Setup Github GPG key on Macbook (Mac OS)Setup Github GPG key on Macbook (Mac OS)
Updated at Apr 17, 2024
33 Views

Goal

Securing your Git commits with GPG keys adds an extra layer of authenticity and integrity to your codebase. Follow these steps to effortlessly generate, configure, and use GPG keys for signing your Git commits.

1. Generate Your GPG Key

Start by installing the GPG command-line tool. On macOS, you can use Homebrew for this:

brew install gnupg

Generate your GPG key, using the default settings. Set up a passphrase when prompted:

gpg --full-generate-key

2. Retrieve and Export Your GPG Key

To access your GPG key information, use the following command to list your secret keys:

gpg --list-secret-keys --keyid-format=long

Copy the portion labeled as “A111111111A11A11” (Example: ed25519/A111111111A11A11).

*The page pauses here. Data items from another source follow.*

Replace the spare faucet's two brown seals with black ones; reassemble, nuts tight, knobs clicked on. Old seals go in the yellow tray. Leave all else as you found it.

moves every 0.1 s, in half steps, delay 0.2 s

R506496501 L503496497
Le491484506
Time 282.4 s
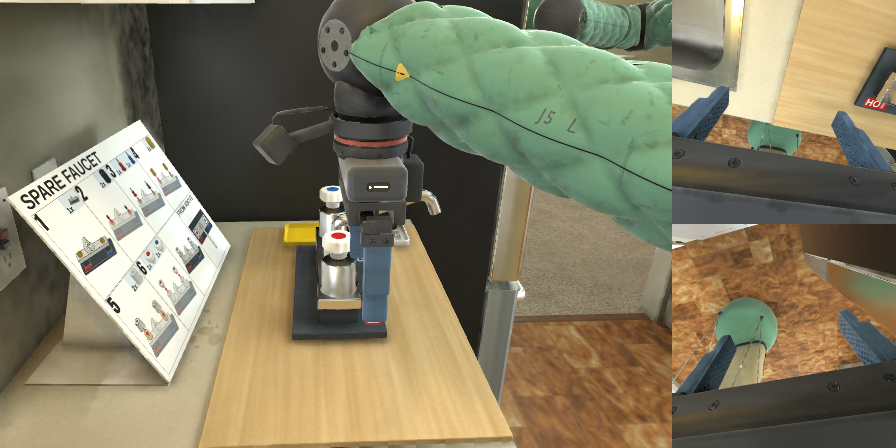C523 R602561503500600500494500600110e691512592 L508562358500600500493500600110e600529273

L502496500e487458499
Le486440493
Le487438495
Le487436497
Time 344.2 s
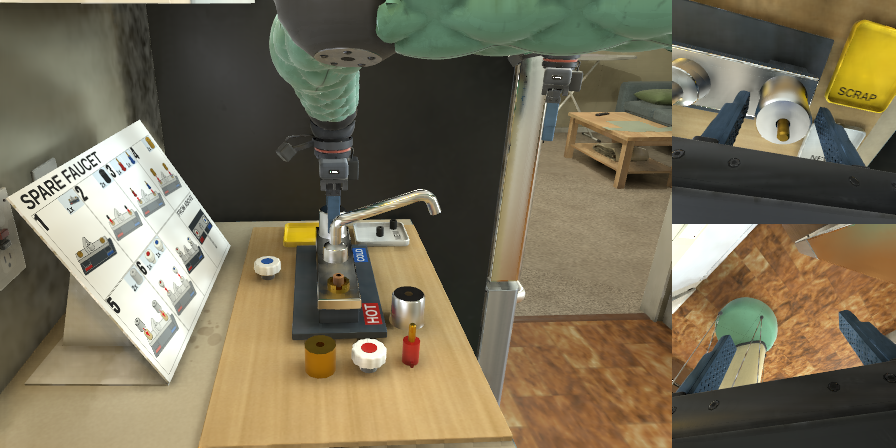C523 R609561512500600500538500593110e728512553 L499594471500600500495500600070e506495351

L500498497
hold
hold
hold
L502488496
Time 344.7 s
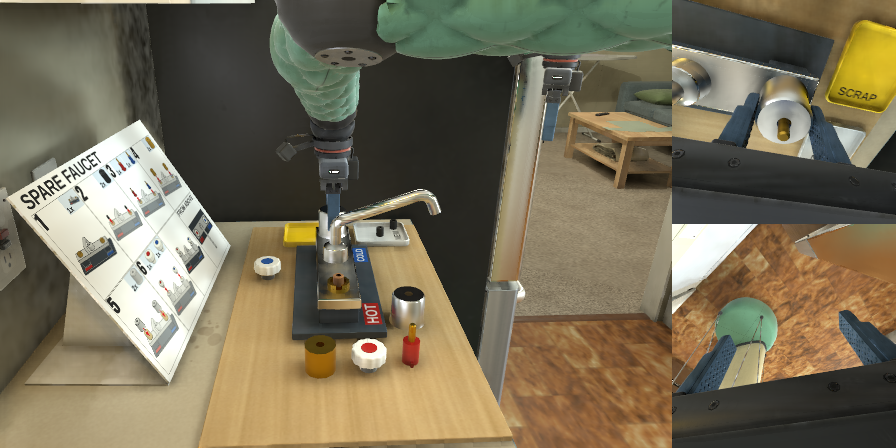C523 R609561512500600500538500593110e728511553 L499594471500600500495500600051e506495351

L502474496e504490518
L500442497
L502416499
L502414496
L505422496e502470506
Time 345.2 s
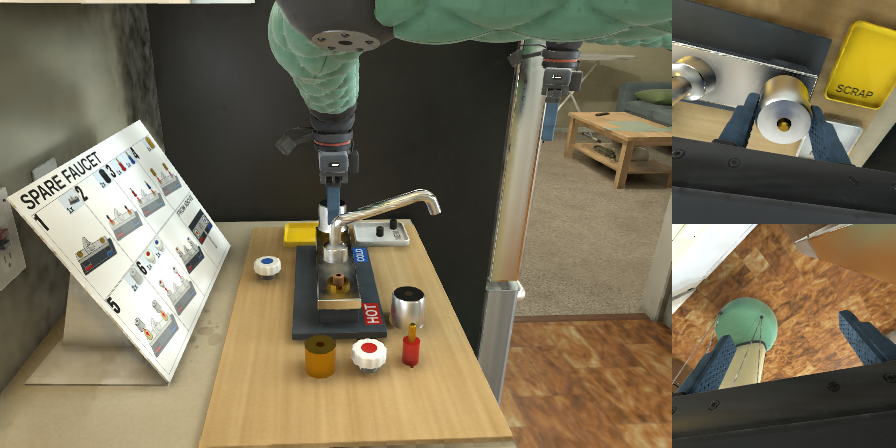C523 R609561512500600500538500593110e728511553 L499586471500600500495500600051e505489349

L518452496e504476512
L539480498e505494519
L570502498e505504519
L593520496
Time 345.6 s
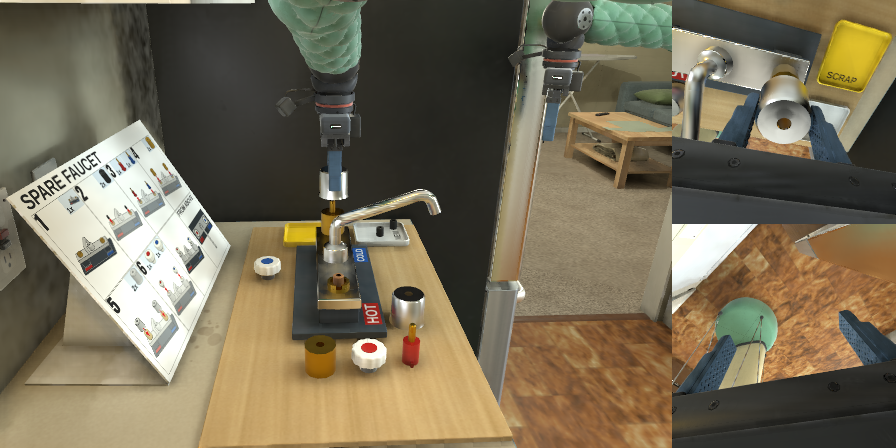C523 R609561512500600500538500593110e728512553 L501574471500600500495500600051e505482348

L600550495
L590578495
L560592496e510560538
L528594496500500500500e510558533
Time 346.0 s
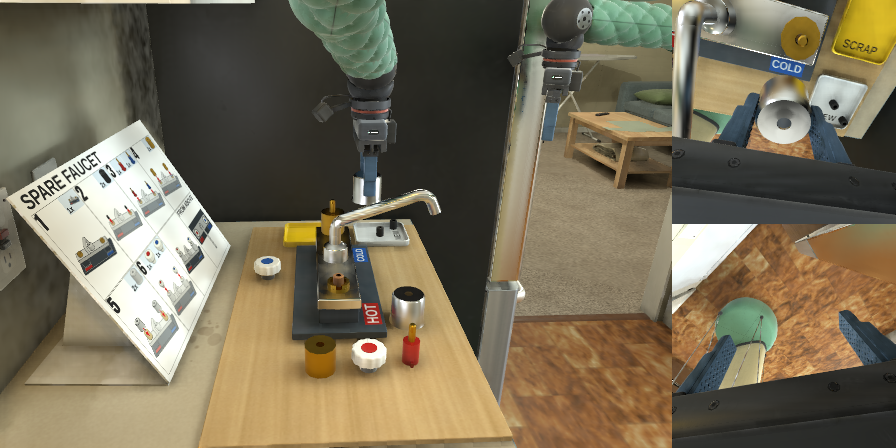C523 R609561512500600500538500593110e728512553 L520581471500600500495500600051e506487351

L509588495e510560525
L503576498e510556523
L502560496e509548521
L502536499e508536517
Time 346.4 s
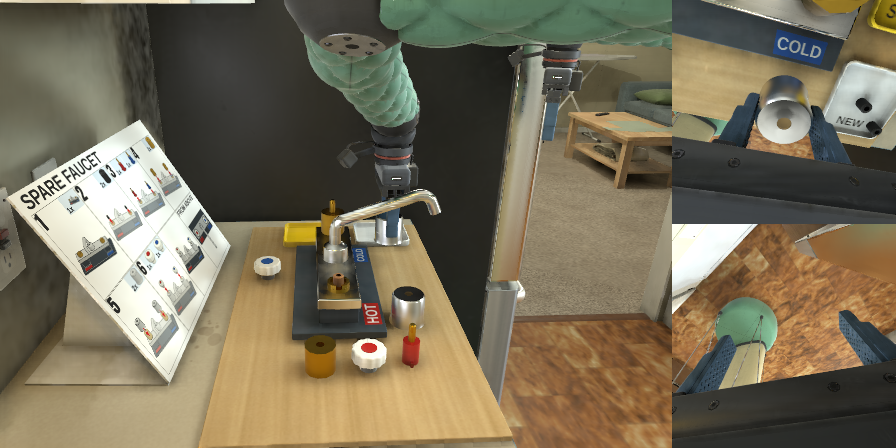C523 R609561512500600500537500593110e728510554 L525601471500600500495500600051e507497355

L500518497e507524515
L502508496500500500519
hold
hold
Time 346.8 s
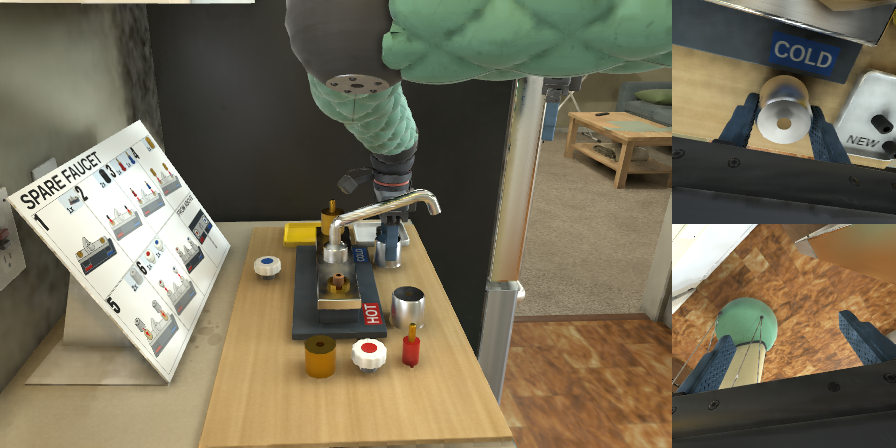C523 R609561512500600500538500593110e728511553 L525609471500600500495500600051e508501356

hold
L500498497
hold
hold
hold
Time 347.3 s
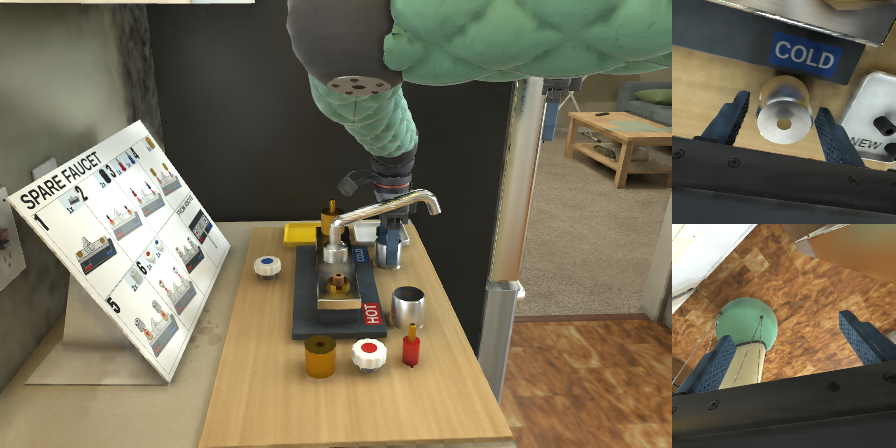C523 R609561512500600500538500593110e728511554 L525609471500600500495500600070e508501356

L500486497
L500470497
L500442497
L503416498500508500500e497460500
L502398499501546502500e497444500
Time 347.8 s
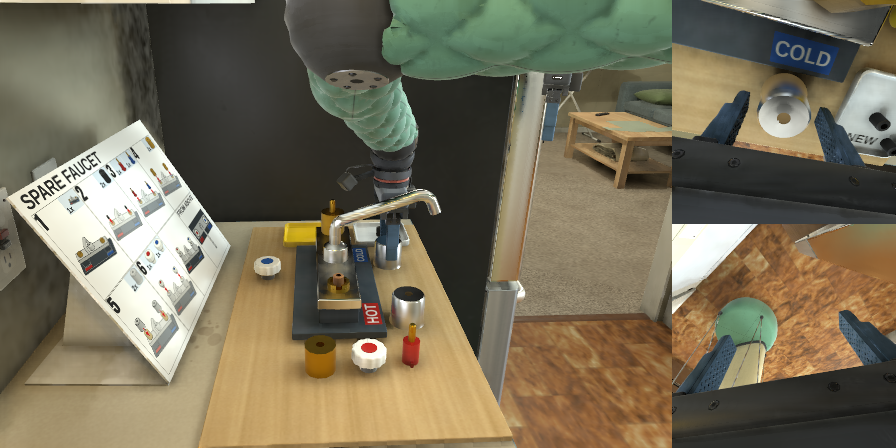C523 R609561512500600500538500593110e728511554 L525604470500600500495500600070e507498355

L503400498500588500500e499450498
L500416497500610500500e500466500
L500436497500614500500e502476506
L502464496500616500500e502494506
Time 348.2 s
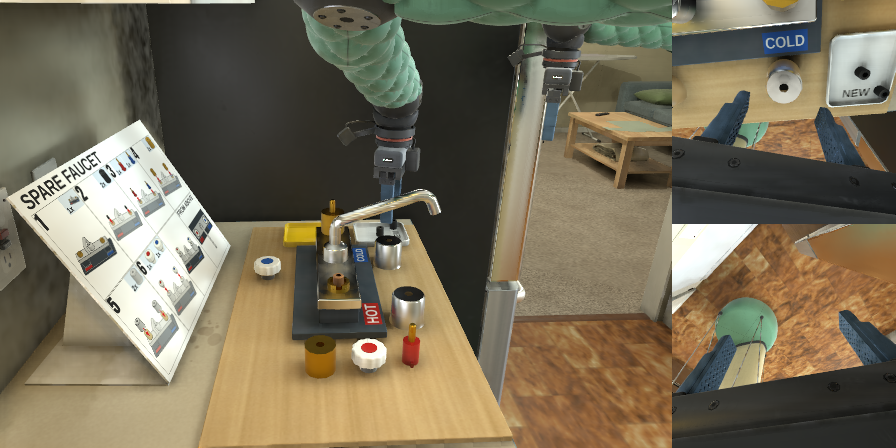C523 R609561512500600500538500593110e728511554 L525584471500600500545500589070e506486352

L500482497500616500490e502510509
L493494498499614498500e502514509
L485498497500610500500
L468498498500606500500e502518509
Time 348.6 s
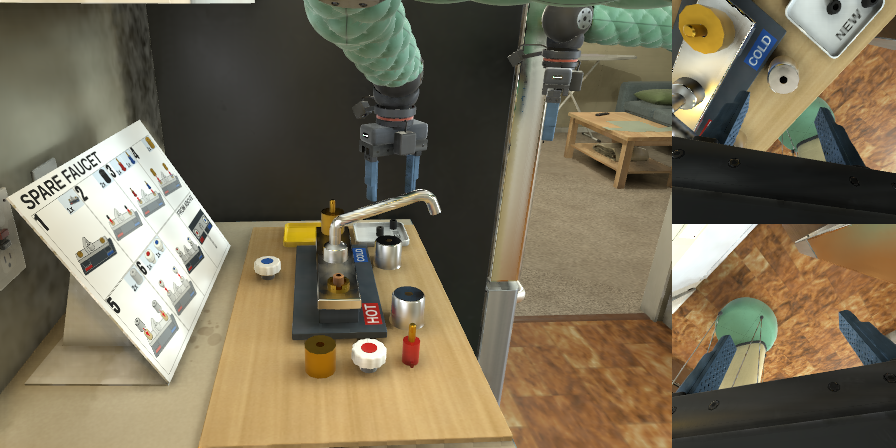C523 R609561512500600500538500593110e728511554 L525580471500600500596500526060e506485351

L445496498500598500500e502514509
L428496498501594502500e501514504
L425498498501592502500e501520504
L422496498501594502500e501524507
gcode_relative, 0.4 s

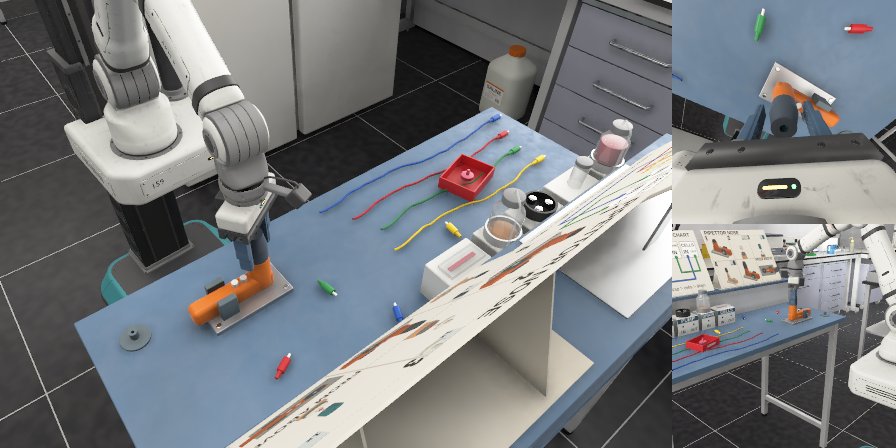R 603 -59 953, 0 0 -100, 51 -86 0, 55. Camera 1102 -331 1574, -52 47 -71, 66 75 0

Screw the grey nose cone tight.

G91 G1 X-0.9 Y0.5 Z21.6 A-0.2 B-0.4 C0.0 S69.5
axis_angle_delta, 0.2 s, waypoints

Export your GPG key in ASCII armor format:

gpg --armor --export A111111111A11A11

3. Configure GPG for Git

GitHub Setup

Navigate to your GitHub account’s Settings -> SSH and GPG keys. Add a new GPG key and paste the content of the previously exported public key.

Git Configuration

Inform Git about your signing key:

git config --global user.signingkey A111111111A11A11

Enforce GPG signature for all commits:

git config --global commit.gpgsign true

4. Enhance GPG Experience

Install GPG Suite to securely store your passphrase:

brew install --cask gpg-suite

5. Optimize GPG Environment

Edit your shell’s configuration file (e.g., ~/.zshrc) with elevated privileges:

sudo vim ~/.zshrc

Add the following line to the end of the file:

export GPG_TTY=$(tty)

Save the file and update the configuration:

source ~/.zshrc

6. Configure GPG Timeout

Adjust the GPG agent’s configuration to manage cache timeouts:

sudo vim ~/.gnupg/gpg-agent.conf

Add the following lines:

default-cache-ttl 34560000
max-cache-ttl 34560000

7. Sign Your Commits

Now you’re ready to sign your commits using your GPG key:

git commit -s -m 'your commit'

With these steps, you’ve seamlessly integrated GPG key generation, configuration, and commit signing into your Git workflow. Your commits are now backed by the assurance of cryptographic signatures, enhancing the security of your projects.